FIG. 4 is a block diagram of vehicle (e.g., autonomous vehicle) 100 shown in FIG. 1. In the example embodiment, autonomous vehicle 100 includes autonomy computing system 200, sensors 202, a vehicle interface 204, and external interfaces 206.

In the example embodiment, sensors 202 may include various sensors such as, for example, radio detection and ranging (RADAR) sensors 210, light detection and ranging (LiDAR) sensors 212, cameras 214, acoustic sensors 216, temperature sensors 218, or inertial navigation system (INS) 220, which may include one or more global navigation satellite system (GNSS) receivers 222 and one or more inertial measurement units (IMU) 224. Other sensors 202 not shown in FIG. 2 may include, for example, acoustic (e.g., ultrasound), internal vehicle sensors, meteorological sensors, or other types of sensors. Sensors 202 generate respective output signals based on detected physical conditions of autonomous vehicle 100 and its proximity. As described in further detail below, these signals may be used by autonomy computing system 200 to determine how to control operations of autonomous vehicle 100. Additionally or alternatively, as will be explained further below, one or more sensors 202 may be selectively attached to and/or detached from autonomous vehicle 100 (e.g., to an attached trailer).

Cameras 214 are configured to capture images of the environment surrounding autonomous vehicle 100 in any aspect or field of view (FOV). The FOV can have any angle or aspect such that images of the areas ahead of, to the side, behind, above, or below autonomous vehicle 100 may be captured. In some embodiments, the FOV may be limited to particular areas around autonomous vehicle 100 (e.g., forward of autonomous vehicle 100, to the sides of autonomous vehicle 100, etc.) or may surround 360 degrees of autonomous vehicle 100.

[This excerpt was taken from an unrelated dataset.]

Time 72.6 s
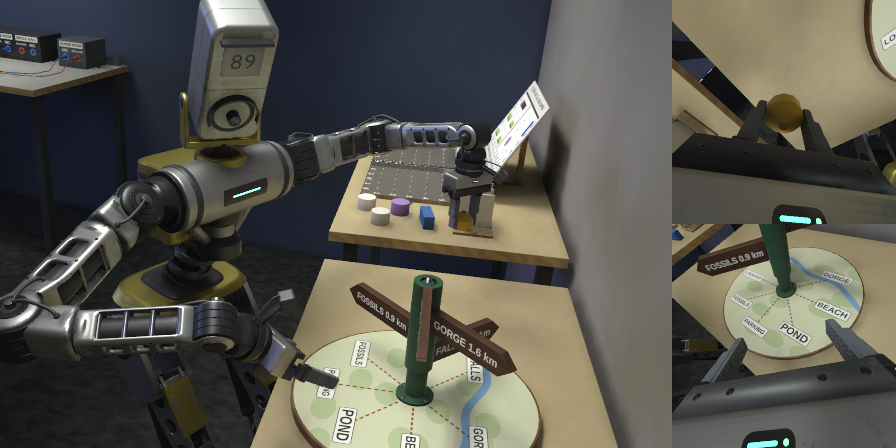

LiDAR sensors 212 generally include a laser generator and a detector that send and receive a LiDAR signal such that LiDAR point clouds (or “LiDAR images”) of the areas ahead of, to the side, behind, above, or below autonomous vehicle 100 can be captured and represented in the LiDAR point clouds. RADAR sensors 210 may include short-range RADAR (SRR), mid-range RADAR (MRR), long-range RADAR (LRR), or ground-penetrating RADAR (GPR). One or more sensors may emit radio waves, and a processor may process received reflected data (e.g., raw RADAR sensor data) from the emitted radio waves. In some embodiments, the system inputs from cameras 214, RADAR sensors 210, or LiDAR sensors 212 may be used in combination to identify one or more construction markers (or nodes) around autonomous vehicle 100.

GNSS receiver 222 is positioned on autonomous vehicle 100 and may be configured to determine a location of autonomous vehicle 100, which it may embody as GNSS data. GNSS receiver 222 may be configured to receive one or more signals from a global navigation satellite system (e.g., Global Positioning System (GPS) constellation) to localize autonomous vehicle 100 via geolocation. In some embodiments, GNSS receiver 222 may provide an input to or be configured to interact with, update, or otherwise utilize one or more digital maps, such as an HD map (e.g., in a raster layer or other semantic map). In some embodiments, GNSS receiver 222 may provide direct velocity measurement via inspection of the Doppler effect on the signal carrier wave. Multiple GNSS receivers 222 may also provide direct measurements of the orientation of autonomous vehicle 100. For example, with two GNSS receivers 222, two attitude angles (e.g., roll and yaw) may be measured or determined. In some embodiments, autonomous vehicle 100 is configured to receive updates from an external network (e.g., a cellular network). The updates may include one or more of position data (e.g., serving as an alternative or supplement to GNSS data), speed/direction data, orientation or attitude data, traffic data, weather data, or other types of data about autonomous vehicle 100 and its environment.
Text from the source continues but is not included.